Read the original post (hell, the entire series) at WRSA, and probably 75% of the comments (i.e. the ones from the non-knuckleheads not stuck on stupid). I didn't address normal work gloves in this response, because others covered it just fine. FWIW, my personal preference are leather Wells-Lamont gloves, by the dozen. YMMV.

*(This is fifteen guys doing, ahem, "community security work", etc. not 15 guys working in the woodshop, the ER, or anything like. But that work may encompass local clean-up, and not just infantry combat after the radioactive acid-rain nuclear apocalypse where Bladerunner meets The Road and The Book Of Eli by way of The Walking Dead.)

†( Nota bene: This is not intended as an Ebola-environment comprehensive load-out. Refer to the relevant WHO and MSF/DWB guidelines [look them up your own damn self] on proper equipment required and suiting up and de-suiting procedures for working in Ebolaville in the Hot Zone. If you don't do that, you're an idiot, soon to be a dead idiot.)

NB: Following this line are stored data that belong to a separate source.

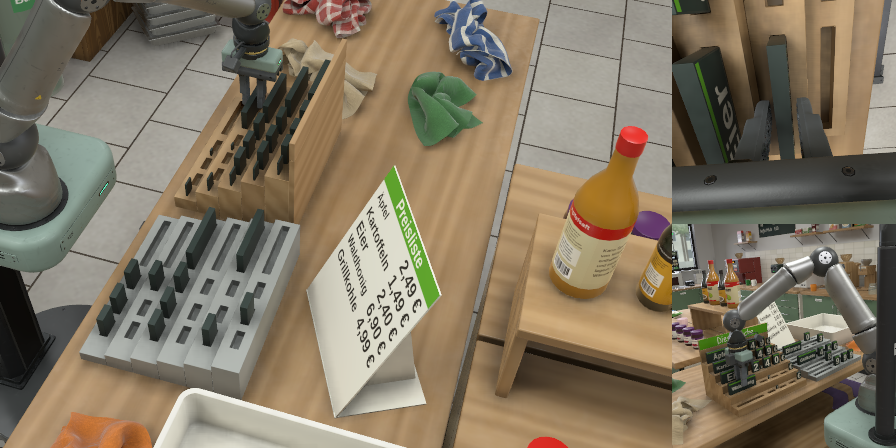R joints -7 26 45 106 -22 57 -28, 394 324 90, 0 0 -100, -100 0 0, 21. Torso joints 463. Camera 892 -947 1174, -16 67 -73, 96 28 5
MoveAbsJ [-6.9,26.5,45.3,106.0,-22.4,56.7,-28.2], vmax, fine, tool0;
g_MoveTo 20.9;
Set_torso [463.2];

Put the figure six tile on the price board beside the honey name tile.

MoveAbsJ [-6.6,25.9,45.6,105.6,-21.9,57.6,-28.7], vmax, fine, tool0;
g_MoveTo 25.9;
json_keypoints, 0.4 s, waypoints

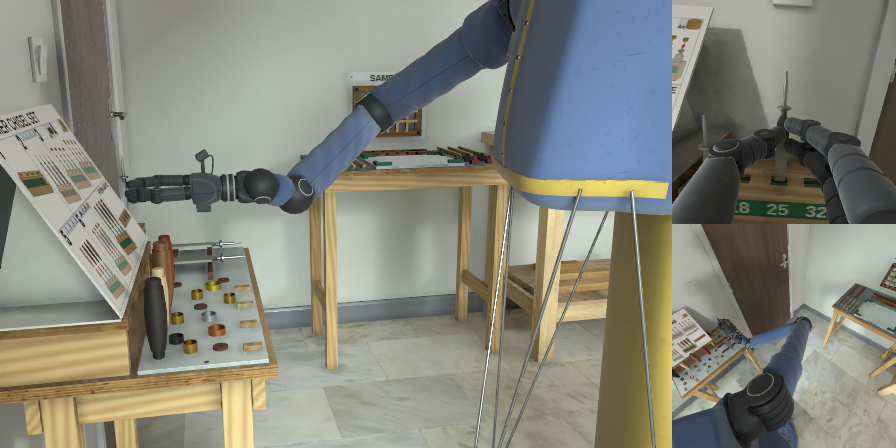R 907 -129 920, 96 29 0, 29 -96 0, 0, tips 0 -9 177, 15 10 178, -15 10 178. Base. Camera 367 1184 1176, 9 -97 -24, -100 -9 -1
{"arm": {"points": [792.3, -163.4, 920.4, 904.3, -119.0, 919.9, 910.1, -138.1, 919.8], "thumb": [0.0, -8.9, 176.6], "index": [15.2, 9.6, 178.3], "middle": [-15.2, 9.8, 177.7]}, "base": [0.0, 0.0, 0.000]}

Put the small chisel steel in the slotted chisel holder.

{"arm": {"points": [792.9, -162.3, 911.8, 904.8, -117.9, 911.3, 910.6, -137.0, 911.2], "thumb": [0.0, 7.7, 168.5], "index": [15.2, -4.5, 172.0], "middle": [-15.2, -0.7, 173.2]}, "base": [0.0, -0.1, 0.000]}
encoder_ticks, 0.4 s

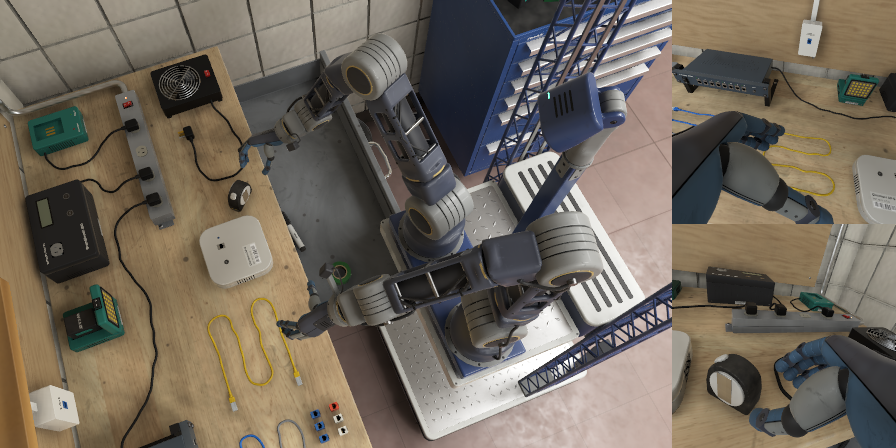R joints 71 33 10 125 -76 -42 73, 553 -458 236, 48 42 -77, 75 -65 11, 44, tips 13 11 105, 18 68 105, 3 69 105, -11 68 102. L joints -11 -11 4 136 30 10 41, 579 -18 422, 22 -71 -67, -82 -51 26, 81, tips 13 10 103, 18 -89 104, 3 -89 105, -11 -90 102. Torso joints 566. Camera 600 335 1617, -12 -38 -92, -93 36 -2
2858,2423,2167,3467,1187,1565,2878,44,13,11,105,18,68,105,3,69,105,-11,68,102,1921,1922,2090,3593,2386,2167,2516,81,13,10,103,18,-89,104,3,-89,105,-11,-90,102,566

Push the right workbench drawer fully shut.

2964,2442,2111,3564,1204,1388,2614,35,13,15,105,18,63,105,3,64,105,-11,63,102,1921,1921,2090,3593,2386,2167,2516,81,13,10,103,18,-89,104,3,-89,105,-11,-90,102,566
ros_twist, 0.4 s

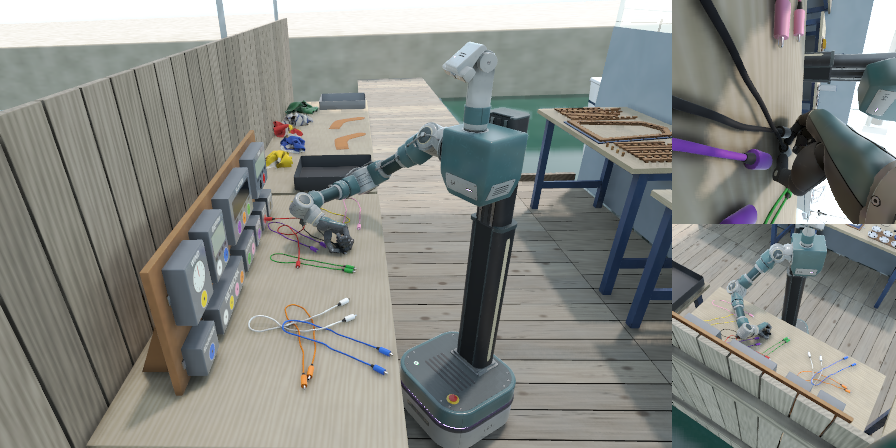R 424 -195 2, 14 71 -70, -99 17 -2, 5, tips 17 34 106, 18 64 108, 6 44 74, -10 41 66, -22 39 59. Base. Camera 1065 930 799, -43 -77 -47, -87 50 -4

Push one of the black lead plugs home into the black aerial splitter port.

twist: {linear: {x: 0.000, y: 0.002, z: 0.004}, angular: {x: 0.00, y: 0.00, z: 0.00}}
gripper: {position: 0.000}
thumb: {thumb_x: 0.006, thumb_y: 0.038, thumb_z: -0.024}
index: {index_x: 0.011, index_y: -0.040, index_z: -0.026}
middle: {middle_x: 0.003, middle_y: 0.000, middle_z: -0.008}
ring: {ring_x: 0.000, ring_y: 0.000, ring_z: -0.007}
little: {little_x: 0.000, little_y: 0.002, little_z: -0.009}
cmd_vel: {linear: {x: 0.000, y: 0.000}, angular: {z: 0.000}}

Void where prohibited by law.
May contain peanuts.
Remove shirt before ironing.
Wearing cape does not allow user to fly.


Anonymous said...

Silly me for thinking that numerical standards are the same. Following your advice to look it up for yourself, I just learned that there is a YUGE difference between N95 surgical, isolation, and industrial masks. GULP. Much more research needed, and another couple of dollars (or more)for more detailed protection. Many thanks, and may you be able to afford all of the std cap mags you want.

Old NFO said...

All good ones, and nice to see them in one place. Thanks!

Anonymous said...

Hey Aesop,

I asked in the other thread about the consumables in an auction.

These two listings are typical of each kind, mixed fluids, or mixed consumables. The consumables are rapidly getting expensive....


Assuming somewhere to store them, still a good deal?


Alien said...

Remember those old dense foam typewriter pads? About 5/16 to 1/2 inch thick depending on manufacturer, couple bucks each, put one under a manual machine to cut the noise trasmitted to the wooden desktop. Haven't seen one in 35 years.

Back in the '60s & '70s we cut the thinner ones into shapes and sewed them into our motorcycle racing leathers using shoemakers' thread (sail thread is probably about the same) to put some more cushion and "sliding thermal protection" on the, uh, "key contact points." Asphalt ain't a friendly surface at speed.

I'll have to check out yoga mats, never thought of those as replacements for the typewriter pads.

Anonymous said...

"Spurting arterial bleeding or bone fragments in the face (or entering mucous membrane orifices like your mouth or nose) aren't funny, unless they bounce off your full-face deflector screen." I'm sorry ,that sentence cracked me up, and no I did not have my full face deflector screen. Well crafted.

RandyGC said...

Just reinforcing your comment on .mil charcoal Chem warfare suits.

When I hit Korea I was issued 2 sets.

One was still in factory packaging along with airtight containers for extra mask inserts (M-17A1 at the time) in a sealed box. Not to be opened except for an actual attack. Turning it back in when leaving the country in anything but as issued condition was a major write up.

The other was a training suit for use during exercises. These had been issued and re-issued so many times they would often leave a trail of charcoal as you walked, similar to Yosemite Sam carrying a keg of gun powder.

But they were useful for keeping warm in a Korean winter. (NOT so nice in a Korean spring, summer or fall).

Aesop said...

Same experience you had. Mine was in both Korean winter, and during summer on Okinawa in 90+ degree heat and near-tropical humidity.

Blackface may be culturally insensitive, but black body is just a hot day in MOPP 4.


Anonymous said...

I hated the rubber overboots. Had zero traction in mud or slush. Also, quite comical to try to talk through the radio while in MOPP4.